Based on the joint exponential model in Della Pietra, Della Pietra & Lafferty, 1997.
We smooth using a Gaussian prior.
Note that we use Math.log(), not log-base-2, so the units are not "bits".
@author Andrew McCallum <a href="mailto:mccallum@cs.umass.edu">mccallum@cs.umass.edu</a>
*/
package cc.mallet.types;
import java.util.logging.*;
import java.io.*;
import cc.mallet.classify.Classification;
import cc.mallet.util.MalletLogger;
public class ExpGain extends RankedFeatureVector
{
private static Logger logger = MalletLogger.getLogger(ExpGain.class.getName());
// ExpGain of a feature, f, is defined in terms of MaxEnt-type feature+class "Feature"s, F,
// F = f,c
// ExpGain of a Feature, F, is
// G(F) = KL(p~[C]||q[C]) - KL(p~[C]||q_F[C])
// where p~[] is the empirical distribution, according to the true class label distribution
// and q[] is the distribution from the (imperfect) classifier
// and q_F[] is the distribution from the (imperfect) classifier with F added
// and F's weight adjusted (but none of the other weights adjusted)
// ExpGain of a feature,f, is
// G(f) = sum_c G(f,c)
// It would be more accurate to return a gain number for each "feature/class" combination,
// but here we simply return the gain(feature) = \sum_{class} gain(feature,class).
// xxx Not ever used.
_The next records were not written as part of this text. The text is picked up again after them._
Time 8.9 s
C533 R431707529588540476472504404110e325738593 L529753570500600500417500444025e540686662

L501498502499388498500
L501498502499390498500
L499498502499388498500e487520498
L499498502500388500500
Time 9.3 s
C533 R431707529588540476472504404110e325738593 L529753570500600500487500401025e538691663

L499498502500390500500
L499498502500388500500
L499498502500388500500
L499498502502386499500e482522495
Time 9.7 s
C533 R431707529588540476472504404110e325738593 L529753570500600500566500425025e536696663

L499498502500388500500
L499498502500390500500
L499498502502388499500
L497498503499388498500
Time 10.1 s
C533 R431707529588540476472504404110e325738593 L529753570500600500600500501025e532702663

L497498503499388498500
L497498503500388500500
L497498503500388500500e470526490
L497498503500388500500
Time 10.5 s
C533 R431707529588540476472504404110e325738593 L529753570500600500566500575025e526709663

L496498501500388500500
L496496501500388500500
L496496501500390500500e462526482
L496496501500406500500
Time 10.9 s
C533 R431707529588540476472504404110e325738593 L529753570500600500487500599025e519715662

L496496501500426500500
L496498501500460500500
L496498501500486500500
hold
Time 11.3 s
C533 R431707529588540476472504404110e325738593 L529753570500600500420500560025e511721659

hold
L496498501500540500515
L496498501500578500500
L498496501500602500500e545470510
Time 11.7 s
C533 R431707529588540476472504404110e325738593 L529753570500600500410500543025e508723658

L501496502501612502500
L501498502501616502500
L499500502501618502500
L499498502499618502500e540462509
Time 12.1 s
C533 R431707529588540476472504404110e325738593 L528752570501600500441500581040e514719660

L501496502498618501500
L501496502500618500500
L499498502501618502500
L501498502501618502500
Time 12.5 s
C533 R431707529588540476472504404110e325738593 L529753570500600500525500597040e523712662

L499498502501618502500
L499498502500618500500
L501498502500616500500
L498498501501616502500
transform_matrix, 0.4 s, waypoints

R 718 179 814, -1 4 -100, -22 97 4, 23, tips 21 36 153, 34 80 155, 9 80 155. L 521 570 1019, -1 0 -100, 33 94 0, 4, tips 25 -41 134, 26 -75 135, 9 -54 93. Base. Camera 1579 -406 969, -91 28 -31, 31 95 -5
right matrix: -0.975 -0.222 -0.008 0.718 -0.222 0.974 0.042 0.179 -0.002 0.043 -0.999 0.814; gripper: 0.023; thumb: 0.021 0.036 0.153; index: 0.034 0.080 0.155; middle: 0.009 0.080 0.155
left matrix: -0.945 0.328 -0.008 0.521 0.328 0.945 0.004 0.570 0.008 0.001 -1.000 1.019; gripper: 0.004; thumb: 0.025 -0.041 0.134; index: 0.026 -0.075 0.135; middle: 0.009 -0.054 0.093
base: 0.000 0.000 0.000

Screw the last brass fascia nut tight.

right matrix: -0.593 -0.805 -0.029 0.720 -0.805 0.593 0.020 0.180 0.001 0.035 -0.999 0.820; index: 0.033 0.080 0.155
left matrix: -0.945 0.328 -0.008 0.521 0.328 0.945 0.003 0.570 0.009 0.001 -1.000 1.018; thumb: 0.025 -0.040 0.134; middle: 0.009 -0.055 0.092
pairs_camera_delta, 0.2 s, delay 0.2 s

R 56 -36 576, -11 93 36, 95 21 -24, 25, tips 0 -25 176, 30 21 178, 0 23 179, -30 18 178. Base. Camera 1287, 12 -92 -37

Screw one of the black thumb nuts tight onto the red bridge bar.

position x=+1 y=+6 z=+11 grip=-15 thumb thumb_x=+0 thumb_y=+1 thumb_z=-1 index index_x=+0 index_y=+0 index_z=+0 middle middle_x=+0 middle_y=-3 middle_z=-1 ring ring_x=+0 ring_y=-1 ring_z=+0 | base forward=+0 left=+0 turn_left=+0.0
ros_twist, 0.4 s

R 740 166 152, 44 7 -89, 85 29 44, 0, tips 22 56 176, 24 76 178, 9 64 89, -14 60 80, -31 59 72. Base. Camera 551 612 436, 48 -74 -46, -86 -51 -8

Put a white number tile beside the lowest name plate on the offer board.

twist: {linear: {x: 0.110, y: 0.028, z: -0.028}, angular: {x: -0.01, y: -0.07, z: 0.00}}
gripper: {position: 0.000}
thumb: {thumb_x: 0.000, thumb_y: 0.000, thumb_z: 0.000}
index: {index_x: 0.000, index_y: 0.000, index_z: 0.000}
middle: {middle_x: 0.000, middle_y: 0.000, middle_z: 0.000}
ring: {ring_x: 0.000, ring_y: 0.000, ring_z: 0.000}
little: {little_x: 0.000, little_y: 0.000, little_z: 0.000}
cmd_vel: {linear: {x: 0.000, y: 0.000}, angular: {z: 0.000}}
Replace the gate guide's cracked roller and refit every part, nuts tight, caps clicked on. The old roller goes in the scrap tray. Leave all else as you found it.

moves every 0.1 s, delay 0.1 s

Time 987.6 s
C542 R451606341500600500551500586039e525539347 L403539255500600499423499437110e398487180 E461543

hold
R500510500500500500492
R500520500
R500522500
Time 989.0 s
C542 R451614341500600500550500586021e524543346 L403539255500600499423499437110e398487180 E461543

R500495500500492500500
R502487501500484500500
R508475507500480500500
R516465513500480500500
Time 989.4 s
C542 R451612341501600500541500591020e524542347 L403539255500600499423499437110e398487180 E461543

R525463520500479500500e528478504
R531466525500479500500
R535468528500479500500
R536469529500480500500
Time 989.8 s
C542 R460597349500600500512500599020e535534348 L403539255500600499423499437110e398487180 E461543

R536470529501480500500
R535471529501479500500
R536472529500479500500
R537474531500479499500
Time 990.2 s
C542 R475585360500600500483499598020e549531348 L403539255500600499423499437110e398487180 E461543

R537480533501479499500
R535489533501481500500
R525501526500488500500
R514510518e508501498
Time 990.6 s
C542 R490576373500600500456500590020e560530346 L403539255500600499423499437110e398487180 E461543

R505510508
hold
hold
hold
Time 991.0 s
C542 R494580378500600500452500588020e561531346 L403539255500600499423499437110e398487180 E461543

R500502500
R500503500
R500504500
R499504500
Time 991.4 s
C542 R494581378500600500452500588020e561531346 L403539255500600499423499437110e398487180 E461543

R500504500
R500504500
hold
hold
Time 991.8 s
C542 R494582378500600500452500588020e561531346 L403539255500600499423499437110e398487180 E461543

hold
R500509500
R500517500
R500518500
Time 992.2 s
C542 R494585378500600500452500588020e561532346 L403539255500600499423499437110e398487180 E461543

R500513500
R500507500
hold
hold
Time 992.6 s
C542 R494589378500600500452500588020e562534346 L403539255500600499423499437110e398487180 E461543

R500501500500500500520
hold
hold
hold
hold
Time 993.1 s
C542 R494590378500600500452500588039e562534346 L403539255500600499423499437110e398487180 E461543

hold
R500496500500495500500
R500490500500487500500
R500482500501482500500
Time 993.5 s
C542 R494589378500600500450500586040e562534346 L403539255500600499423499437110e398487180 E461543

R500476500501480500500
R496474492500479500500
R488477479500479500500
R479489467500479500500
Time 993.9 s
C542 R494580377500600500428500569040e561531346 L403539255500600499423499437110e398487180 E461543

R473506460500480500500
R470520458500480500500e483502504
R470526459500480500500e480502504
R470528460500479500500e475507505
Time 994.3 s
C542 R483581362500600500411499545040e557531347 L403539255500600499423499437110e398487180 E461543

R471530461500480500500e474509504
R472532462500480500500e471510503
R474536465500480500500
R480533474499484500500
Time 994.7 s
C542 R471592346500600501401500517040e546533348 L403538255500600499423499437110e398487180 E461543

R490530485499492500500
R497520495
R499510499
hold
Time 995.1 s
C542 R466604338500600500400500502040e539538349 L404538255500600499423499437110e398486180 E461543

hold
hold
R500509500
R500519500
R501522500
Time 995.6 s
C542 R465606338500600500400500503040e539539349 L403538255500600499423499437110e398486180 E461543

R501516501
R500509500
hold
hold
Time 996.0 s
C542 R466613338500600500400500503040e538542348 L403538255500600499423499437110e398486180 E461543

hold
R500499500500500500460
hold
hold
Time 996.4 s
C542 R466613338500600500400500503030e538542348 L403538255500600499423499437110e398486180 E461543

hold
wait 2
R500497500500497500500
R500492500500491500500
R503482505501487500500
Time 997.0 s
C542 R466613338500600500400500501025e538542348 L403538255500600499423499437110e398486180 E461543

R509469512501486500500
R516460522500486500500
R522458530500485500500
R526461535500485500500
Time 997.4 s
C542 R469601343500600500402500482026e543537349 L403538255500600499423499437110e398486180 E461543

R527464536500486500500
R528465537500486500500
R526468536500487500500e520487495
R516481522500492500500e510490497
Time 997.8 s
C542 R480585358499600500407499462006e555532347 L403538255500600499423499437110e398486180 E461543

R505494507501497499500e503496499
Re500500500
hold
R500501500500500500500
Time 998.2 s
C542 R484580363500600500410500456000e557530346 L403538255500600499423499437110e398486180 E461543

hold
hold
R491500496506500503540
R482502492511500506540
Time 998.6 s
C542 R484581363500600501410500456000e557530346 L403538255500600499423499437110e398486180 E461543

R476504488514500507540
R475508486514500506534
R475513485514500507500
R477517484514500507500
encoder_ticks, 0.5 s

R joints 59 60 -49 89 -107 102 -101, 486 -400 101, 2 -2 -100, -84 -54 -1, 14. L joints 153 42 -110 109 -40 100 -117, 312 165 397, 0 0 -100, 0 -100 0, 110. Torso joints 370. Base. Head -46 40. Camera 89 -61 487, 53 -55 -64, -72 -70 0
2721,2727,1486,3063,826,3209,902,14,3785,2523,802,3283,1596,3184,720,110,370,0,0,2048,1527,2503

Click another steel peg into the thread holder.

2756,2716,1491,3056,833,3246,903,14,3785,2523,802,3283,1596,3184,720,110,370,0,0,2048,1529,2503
Remove them.
boolean usingHyperbolicPrior = false;
double hyperbolicSlope = 0.2;
double hyperbolicSharpness = 10.0;
private static double[] calcExpGains (InstanceList ilist, LabelVector[] classifications,
double gaussianPriorVariance)
{
int numInstances = ilist.size();
int numClasses = ilist.getTargetAlphabet().size();
int numFeatures = ilist.getDataAlphabet().size();
assert (ilist.size() > 0);
// Notation from Della Pietra & Lafferty 1997, p.4
// "p~"
double[][] p = new double[numClasses][numFeatures];
// "q"
double[][] q = new double[numClasses][numFeatures];
// "alpha", the weight of the new feature
double[][] alphas = new double[numClasses][numFeatures];
int fli; // feature location index
double flv; // feature location value
logger.info ("Starting klgains, #instances="+numInstances);
double trueLabelWeightSum = 0;
double modelLabelWeightSum = 0;
// Calculate p~[f] and q[f]
for (int i = 0; i < numInstances; i++) {
assert (classifications[i].getLabelAlphabet() == ilist.getTargetAlphabet());
Instance inst = ilist.get(i);
Labeling labeling = inst.getLabeling ();
FeatureVector fv = (FeatureVector) inst.getData ();
//double instanceWeight = ilist.getInstanceWeight(i);
// The code below relies on labelWeights summing to 1 over all labels!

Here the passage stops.